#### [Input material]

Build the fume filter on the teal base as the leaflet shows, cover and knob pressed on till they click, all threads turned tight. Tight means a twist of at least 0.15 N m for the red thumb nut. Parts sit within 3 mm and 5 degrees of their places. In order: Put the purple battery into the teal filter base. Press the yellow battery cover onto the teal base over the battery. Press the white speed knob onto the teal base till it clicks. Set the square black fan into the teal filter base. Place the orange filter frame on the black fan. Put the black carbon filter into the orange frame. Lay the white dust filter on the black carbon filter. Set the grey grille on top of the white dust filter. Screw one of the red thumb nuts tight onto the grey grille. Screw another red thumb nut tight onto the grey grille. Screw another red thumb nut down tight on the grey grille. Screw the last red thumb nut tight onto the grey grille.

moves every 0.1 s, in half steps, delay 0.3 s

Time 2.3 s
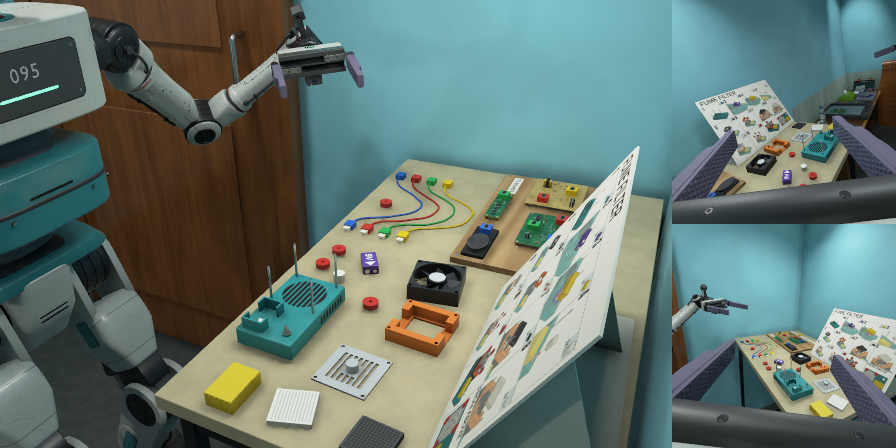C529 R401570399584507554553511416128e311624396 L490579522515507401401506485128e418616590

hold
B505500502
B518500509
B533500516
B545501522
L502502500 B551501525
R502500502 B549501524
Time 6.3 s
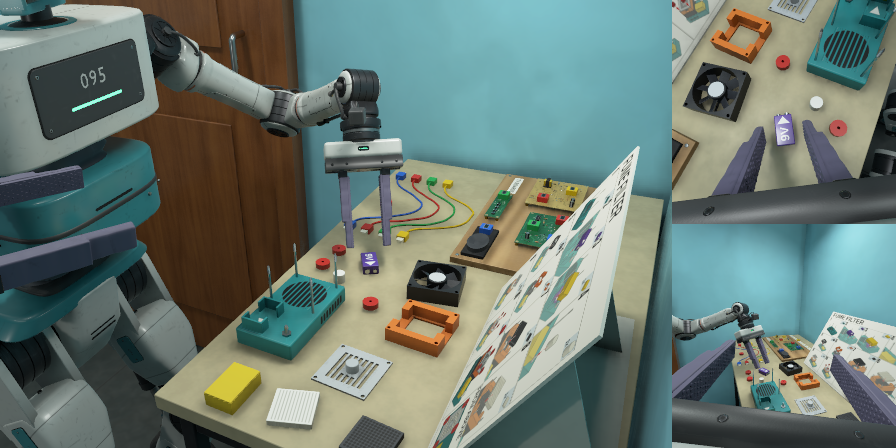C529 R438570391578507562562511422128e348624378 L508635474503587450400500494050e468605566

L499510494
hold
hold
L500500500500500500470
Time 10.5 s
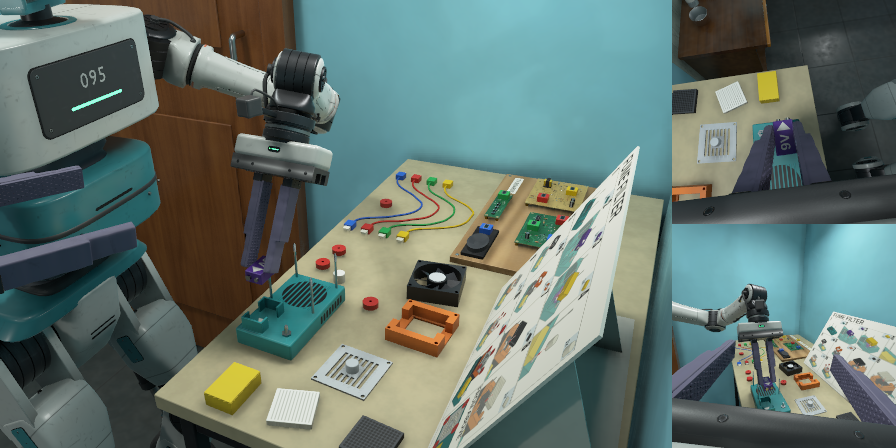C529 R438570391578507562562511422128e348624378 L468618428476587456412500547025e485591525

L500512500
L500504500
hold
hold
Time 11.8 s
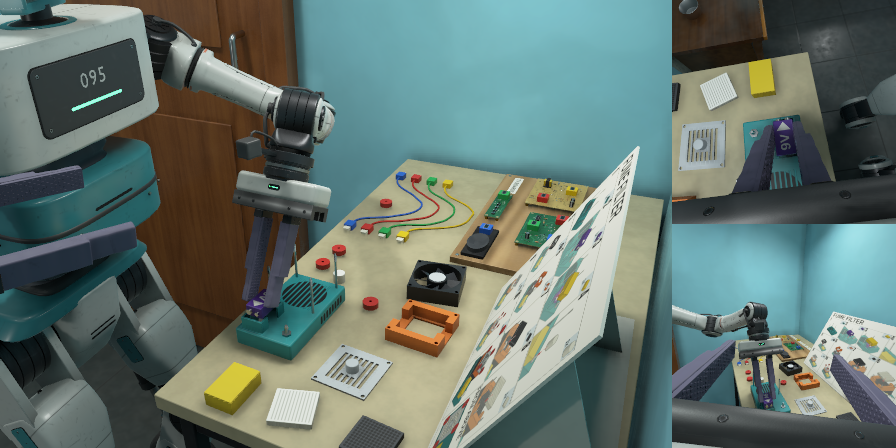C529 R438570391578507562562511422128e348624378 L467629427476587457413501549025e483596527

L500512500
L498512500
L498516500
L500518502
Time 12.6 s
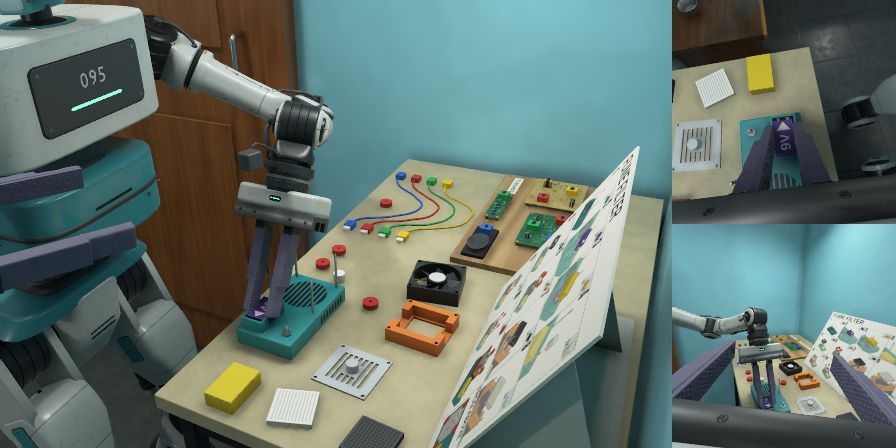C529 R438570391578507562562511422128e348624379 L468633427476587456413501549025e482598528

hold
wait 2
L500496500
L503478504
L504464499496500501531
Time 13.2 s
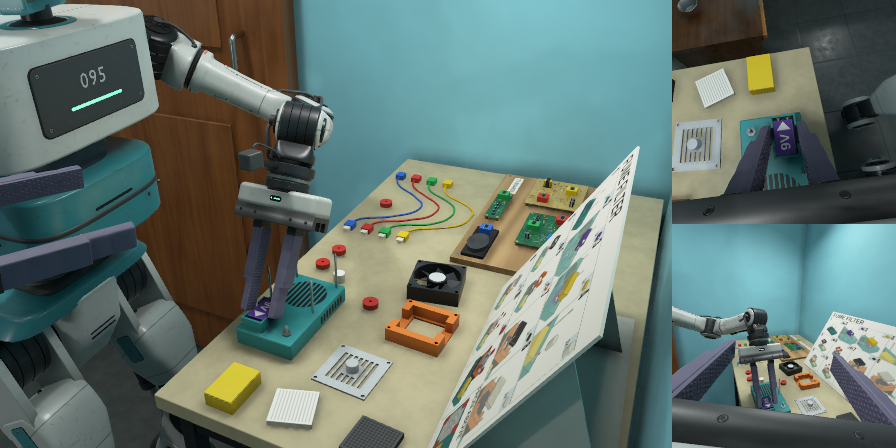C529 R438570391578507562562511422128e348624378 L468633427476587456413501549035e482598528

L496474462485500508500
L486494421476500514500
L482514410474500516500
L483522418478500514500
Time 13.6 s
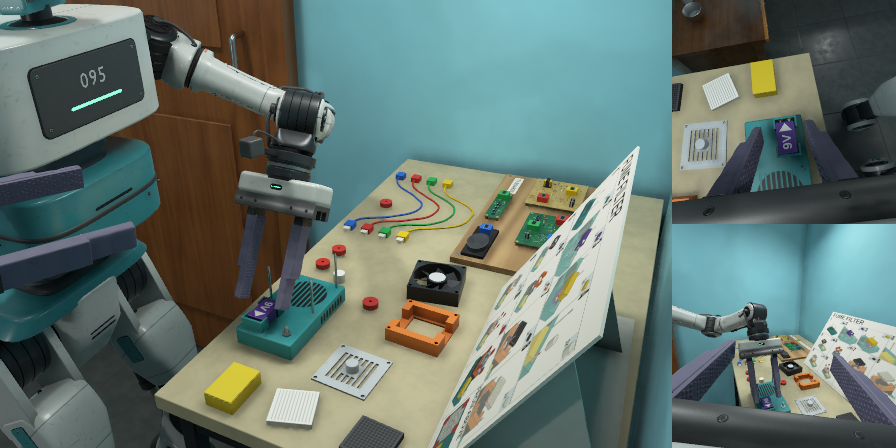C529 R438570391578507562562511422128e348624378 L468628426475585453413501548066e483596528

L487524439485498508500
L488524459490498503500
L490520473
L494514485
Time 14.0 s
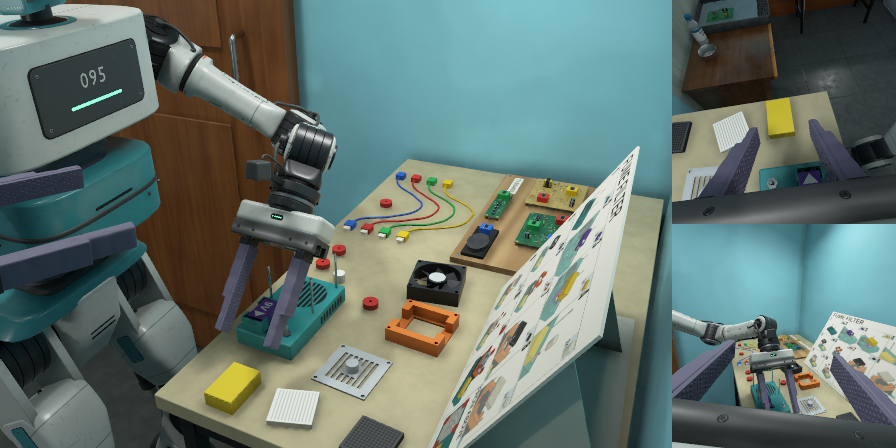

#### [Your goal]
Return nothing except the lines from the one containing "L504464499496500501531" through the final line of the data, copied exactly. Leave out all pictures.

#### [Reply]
L504464499496500501531
Time 13.2 s
C529 R438570391578507562562511422128e348624378 L468633427476587456413501549035e482598528

L496474462485500508500
L486494421476500514500
L482514410474500516500
L483522418478500514500
Time 13.6 s
C529 R438570391578507562562511422128e348624378 L468628426475585453413501548066e483596528

L487524439485498508500
L488524459490498503500
L490520473
L494514485
Time 14.0 s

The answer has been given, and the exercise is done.